At twenty-one, I didn’t want to be myself at all. Never mind being in the real world. I practiced a degree of self-hatred and general loathing that has been unseen since the earliest Warped Tour bands threw mic stands into the crowd. The sunlit, verdant world of Stardew Valley couldn’t fix that even if I wanted it to. Playing through a game whose message was “It’s going to be okay” felt untrue, and worse, it felt lonely. As a kid, it’s satisfying to call things out for being liars and fakes, but Stardew Valley was not lying or faking—it was just reassuring a player who was entirely resistant to being reassured.
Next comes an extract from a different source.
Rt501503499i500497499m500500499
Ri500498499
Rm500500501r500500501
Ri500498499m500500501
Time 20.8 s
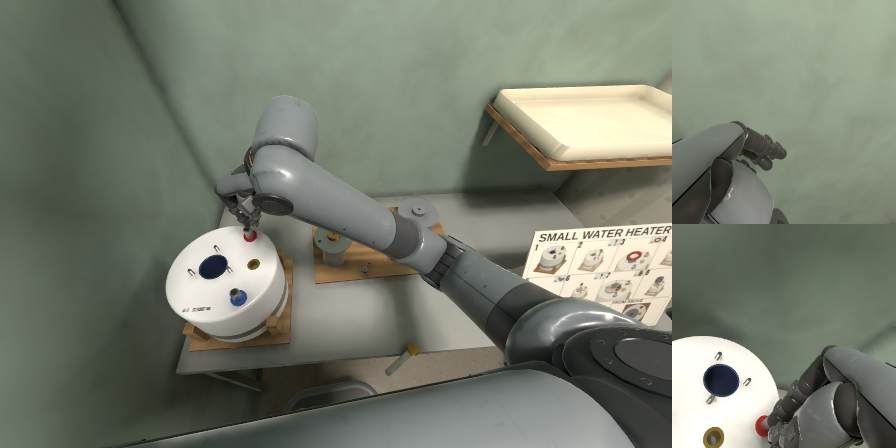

Now I am back to playing the game, although more seldom than I did when I was younger. I wonder if I will ever be obsessed with anything again the way I was growing up, when I jumped from special interest to special interest like a game of leapfrog. What I do know is that I still prefer playing the game to actually being in it, and feel no immediate urge to run away to a farm in the Pacific Northwest, although if my dear grandmother had left me one I wouldn’t be, like, objecting, or anything. There is some utility now to the distance between myself and my digital self, some room to allow the unconscious to expand. It allows me to not examine every little minute detail of the way I think. I can sit comfortably with my various selves, including the one that is still doubled over clutching at her diaphragm, because grief really does stick. That distance feels important, and it is facilitated by the confines of the life my Stardew Valley character plays. She is constrained by the town’s borders, and instead of dreaming to leave them for the big city nearby, as NPC Sebastian does, she tills the soil of her farm and takes good care of her ghosts.
I hope that when I also take the long ride to that coast, I can sit next to her.